Depuis son arrivée à la Chambre des communes en 2015, François-Philippe Champagne s’est vu confier pas moins de quatre ministères. Après le Commerce international, l’Infrastructure et des Collectivités ainsi que les Affaires étrangères, voilà qu’il prend les rênes de ce qui est ni plus ni moins que le ministère de l’économie fédéral. Le député de Saint-Maurice—Champlain estime que ses expériences passées lui seront très utiles dans son mandat de relance économique.

«C’est le ministère de la croissance économique. On va s’assurer d’investir maintenant pour avoir de la prospérité dans le futur en ciblant les secteurs clés», ajoute François-Philippe Champagne qui souligne du même coup la volonté du gouvernement fédéral de miser sur une économie plus verte.

«En Mauricie, on parle beaucoup de chimie verte, de batteries, de biotechnologie ou du centre de l’hydrogène. On a des éléments chez nous qui nous permettent d’entrevoir cette croissance économique plus verte.»

Depuis près d’un an, des pans entiers de l’économie ont été mis en pause forcée par la pandémie. Avec la reprise que laisse entrevoir le vaccin, l’innovation doit guider bien des entreprises, estime François-Philippe Champagne. Cela pourrait se traduire, dit-il, par une plus grande participation des entreprises québécoises, comme de la région, dans la chaîne d’approvisionnement des véhicules électriques.

«Au Québec, 98 % de l’énergie qu’on produit est renouvelable. J’ai toujours rêvé du manufacturier vert et de la logistique verte. Québec a les outils au niveau énergétique pour attirer des entreprises et faire le virage économique que les gens souhaitent tant à la suite de cette pandémie», croit le ministre fédéral.

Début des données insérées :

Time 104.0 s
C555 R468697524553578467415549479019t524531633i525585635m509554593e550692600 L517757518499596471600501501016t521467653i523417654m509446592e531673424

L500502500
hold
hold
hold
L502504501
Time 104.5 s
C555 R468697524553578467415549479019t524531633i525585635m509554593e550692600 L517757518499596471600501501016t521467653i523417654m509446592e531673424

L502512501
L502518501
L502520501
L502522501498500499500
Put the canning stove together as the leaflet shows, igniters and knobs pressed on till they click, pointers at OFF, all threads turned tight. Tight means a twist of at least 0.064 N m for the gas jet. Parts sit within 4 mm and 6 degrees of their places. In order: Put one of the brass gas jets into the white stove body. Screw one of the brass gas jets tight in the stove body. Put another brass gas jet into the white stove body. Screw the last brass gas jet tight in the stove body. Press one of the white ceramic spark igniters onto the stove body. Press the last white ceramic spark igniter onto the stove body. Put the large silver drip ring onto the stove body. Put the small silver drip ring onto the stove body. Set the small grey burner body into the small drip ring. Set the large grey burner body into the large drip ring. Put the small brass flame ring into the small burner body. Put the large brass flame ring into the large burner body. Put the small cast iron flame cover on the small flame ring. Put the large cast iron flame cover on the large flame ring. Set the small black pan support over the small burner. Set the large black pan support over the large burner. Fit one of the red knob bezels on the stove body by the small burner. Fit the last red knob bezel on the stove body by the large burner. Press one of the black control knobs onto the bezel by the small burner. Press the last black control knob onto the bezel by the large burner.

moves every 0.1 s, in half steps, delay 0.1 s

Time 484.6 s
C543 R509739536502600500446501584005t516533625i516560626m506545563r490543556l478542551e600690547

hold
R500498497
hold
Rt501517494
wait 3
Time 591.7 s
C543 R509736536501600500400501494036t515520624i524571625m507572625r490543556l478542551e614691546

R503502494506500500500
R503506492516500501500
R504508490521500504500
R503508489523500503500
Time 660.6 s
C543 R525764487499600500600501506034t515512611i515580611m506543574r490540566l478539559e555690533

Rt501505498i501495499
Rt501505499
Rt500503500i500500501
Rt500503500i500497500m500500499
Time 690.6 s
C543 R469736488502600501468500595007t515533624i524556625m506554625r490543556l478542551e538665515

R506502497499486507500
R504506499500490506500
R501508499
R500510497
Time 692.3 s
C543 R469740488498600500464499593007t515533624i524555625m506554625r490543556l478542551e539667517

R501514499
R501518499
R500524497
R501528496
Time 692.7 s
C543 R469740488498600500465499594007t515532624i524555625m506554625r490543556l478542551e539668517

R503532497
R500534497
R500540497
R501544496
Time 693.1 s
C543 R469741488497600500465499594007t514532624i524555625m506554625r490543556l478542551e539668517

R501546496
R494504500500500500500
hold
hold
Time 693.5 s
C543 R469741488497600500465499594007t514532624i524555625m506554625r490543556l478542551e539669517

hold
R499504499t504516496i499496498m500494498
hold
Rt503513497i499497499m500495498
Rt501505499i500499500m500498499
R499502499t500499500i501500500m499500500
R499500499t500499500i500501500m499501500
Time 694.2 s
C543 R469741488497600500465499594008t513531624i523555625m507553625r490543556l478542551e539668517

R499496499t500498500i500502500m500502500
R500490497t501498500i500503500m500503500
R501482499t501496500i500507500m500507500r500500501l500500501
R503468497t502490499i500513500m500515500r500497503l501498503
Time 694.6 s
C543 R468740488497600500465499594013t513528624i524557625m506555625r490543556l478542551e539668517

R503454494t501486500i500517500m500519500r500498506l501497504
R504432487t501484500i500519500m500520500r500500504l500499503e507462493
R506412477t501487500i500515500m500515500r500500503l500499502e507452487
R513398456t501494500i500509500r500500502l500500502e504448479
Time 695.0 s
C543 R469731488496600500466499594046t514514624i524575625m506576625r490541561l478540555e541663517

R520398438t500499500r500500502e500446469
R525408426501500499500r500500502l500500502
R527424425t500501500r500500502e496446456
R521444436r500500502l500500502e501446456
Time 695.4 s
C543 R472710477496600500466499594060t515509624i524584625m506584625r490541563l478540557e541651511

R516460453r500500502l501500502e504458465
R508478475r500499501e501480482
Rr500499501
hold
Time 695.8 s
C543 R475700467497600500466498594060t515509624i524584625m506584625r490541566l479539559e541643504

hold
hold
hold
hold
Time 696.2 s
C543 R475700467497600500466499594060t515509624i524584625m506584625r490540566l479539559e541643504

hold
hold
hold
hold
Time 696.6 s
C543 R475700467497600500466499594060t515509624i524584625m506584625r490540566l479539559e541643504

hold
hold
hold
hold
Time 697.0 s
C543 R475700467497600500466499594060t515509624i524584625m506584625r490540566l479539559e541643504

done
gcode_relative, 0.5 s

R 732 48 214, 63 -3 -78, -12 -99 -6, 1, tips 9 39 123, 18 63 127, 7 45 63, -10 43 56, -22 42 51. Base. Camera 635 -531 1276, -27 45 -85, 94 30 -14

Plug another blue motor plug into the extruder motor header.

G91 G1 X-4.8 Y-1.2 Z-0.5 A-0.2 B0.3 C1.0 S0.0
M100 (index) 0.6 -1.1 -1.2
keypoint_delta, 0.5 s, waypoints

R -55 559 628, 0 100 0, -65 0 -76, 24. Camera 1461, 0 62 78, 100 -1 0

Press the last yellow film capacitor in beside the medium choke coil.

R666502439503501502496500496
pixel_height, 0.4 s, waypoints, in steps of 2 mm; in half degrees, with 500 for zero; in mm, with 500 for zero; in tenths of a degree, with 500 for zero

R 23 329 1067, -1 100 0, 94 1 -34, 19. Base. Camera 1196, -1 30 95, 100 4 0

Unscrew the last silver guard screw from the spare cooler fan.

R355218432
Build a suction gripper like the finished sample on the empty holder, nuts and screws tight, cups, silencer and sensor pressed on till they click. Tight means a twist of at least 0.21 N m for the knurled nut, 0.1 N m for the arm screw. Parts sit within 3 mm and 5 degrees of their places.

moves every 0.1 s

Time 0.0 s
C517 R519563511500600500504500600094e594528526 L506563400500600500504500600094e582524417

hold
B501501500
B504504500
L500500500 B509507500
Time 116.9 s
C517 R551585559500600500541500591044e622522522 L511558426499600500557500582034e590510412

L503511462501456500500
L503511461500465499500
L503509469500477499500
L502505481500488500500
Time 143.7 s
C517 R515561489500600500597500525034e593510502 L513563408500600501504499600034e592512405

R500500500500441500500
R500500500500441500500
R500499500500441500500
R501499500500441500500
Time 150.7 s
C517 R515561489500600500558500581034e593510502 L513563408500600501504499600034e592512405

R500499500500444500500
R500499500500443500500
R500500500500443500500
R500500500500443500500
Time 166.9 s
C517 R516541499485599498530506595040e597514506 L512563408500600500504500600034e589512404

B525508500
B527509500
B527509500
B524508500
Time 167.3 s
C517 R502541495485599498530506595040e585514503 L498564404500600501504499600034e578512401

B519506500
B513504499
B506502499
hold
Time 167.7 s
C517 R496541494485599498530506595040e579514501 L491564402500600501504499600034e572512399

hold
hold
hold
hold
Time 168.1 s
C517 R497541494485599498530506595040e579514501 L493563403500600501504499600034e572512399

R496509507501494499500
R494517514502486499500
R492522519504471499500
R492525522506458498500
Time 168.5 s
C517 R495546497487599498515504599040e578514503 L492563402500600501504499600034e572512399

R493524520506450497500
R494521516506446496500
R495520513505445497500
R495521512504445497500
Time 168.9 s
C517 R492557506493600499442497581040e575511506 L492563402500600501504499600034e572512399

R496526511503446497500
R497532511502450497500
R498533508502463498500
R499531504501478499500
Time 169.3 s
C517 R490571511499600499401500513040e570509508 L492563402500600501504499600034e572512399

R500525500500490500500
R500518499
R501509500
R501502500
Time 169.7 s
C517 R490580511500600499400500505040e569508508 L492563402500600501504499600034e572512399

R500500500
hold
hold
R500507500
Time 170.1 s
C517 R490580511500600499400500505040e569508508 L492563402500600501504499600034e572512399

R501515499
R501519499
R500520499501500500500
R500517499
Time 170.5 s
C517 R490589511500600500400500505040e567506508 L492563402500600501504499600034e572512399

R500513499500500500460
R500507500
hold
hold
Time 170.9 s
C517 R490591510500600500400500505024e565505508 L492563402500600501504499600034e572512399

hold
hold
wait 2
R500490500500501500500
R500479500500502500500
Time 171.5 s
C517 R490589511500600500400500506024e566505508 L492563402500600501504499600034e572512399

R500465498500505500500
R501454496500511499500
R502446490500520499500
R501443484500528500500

Le projet de train à grande fréquence s’intègre dans ces efforts de développement d’une économique plus verte. De plus, François-Philippe Champagne entend bien se pencher sur les projets de développement du Port ainsi que de l’aéroport de Trois-Rivières afin de voir comment son nouveau ministère pourrait les aider.

François-Philippe Champagne a été nommé ministre des Affaires étrangères du Canada en novembre 2019 alors que les relations avec les États-Unis étaient complexes et que celles avec la Chine étaient tendues. Comme chef de la diplomatie canadienne, il était aussi l’ultime responsable du rapatriement de milliers de Canadiens coincés à l’étranger lorsque la pandémie a paralysé la planète en mars dernier.

Malgré les nombreux défis inhérents à ce poste, François-Philippe Champagne avoue avoir vécu «une expérience extraordinaire». Il quitte toutefois ses fonctions aux affaires étrangères quelques jours seulement avant le changement de l’administration américaine qui devrait faciliter les relations diplomatiques entre les deux pays.

«Je n’ai jamais choisi le chemin le plus facile», avoue-t-il.

«L’année 2020 n’a pas été une année de tout repos. On a fait le plus grand rapatriement de l’histoire du Canada. On a eu l’attaque sur le vol 752 en Iran, on a eu évidemment les enjeux avec la Chine et la pandémie.»